Sydney values slumped 0.3 per cent while Melbourne values toppled 0.9 per cent. However, Adelaide saw home values jump 0.8 per cent and in Brisbane values rose 0.5 per cent.

But it was Darwin that saw the greatest increase in values, up 1.6 per cent. Canberra and Hobart home values increased 0.4 per cent and Perth values increased 0.2 per cent.

CoreLogic head of research Tim Lawless said that while Melbourne’s slump – a 5.5 per cent decline since March – has dragged the index down, plans to lift restrictions should see buyer activity grow in October.

Image: CoreLogic
Image: CoreLogic

Regional markets strong

Combined regional markets grew 0.4 per cent in value, compared to the combined capitals’ fall of 0.2 per cent, thanks to a combination of lifestyle choices and demographic trends.

“From a cyclical perspective, regional areas weren’t recording the same growth conditions pre-Covid, so home values in these markets are often more affordable, and don’t have a high base to fall from,” Lawless said.

“Anecdotally we are also observing a transition of demand away from the cities towards the major regional centres, particularly those that are adjacent to the larger capitals where residents can commute back to the cities if required.

“Remote working arrangements are no doubt a factor in supporting demand in these markets, but lifestyle opportunities and a desire for lower density housing options are also playing a part.”

Challenges ahead

While the housing market downturn has been relatively subdued, an end to mortgage deferrals and reduction in JobKeeper and JobSeeker payments pose significant headwinds.

CoreLogic said it is “logical to assume” that a rise in distressed borrowers will come as repayments resume.

But, Lawless noted, this hasn’t been seen so far.

“The aggregate effect of low mortgage rates, and the prospect that rates could fall further, low inventory levels, government incentives and improving consumer sentiment seems to be outweighing the negative economic shock brought about by the pandemic, “ Lawless said.

And as listings remain 22 per cent below where they were a year ago, these tight inventory levels are actually creating a sense of urgency.

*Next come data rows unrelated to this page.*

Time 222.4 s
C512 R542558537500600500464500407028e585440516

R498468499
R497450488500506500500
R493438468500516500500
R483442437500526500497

“The imbalance between available supply and housing demand is one of the reasons why housing values have hardly fallen through the Covid-19 period so far, and helps to explain the recent upwards trend in values across some cities,” Lawless said.

“We aren’t seeing any signs of a rise in distressed listings or stock starting to pile up in the market. In fact, the opposite seems to be true, where new listings are being absorbed by the market faster than the rate at which they are being added.

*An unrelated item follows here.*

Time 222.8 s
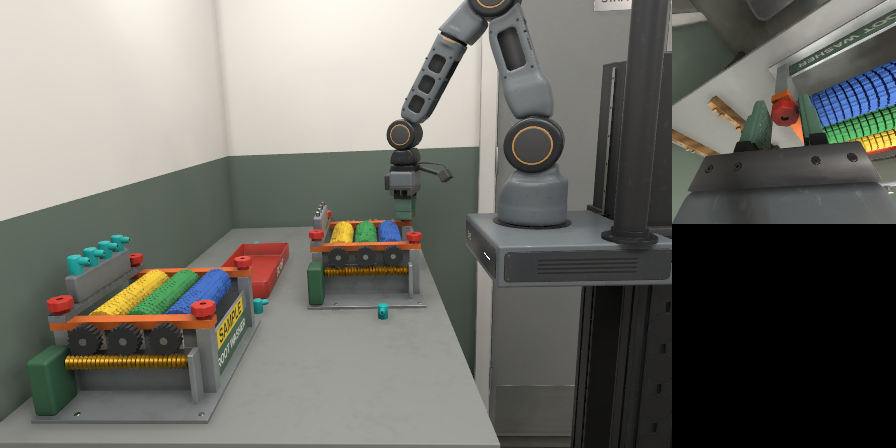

“This trend will be important to monitor over coming months as fiscal support tapers and the financial situation of borrowers taking a repayment holiday is assessed by their lender. A rise in urgent or distressed listings would provide a further test for the resilience of housing values.”

He said the Government will likely have a round of spending initiatives and stimulus measures targeting housing and investment in the coming Budget on Tuesday 6 October, while suggestions the Reserve Bank of Australia will cut rates lower may also support the housing market.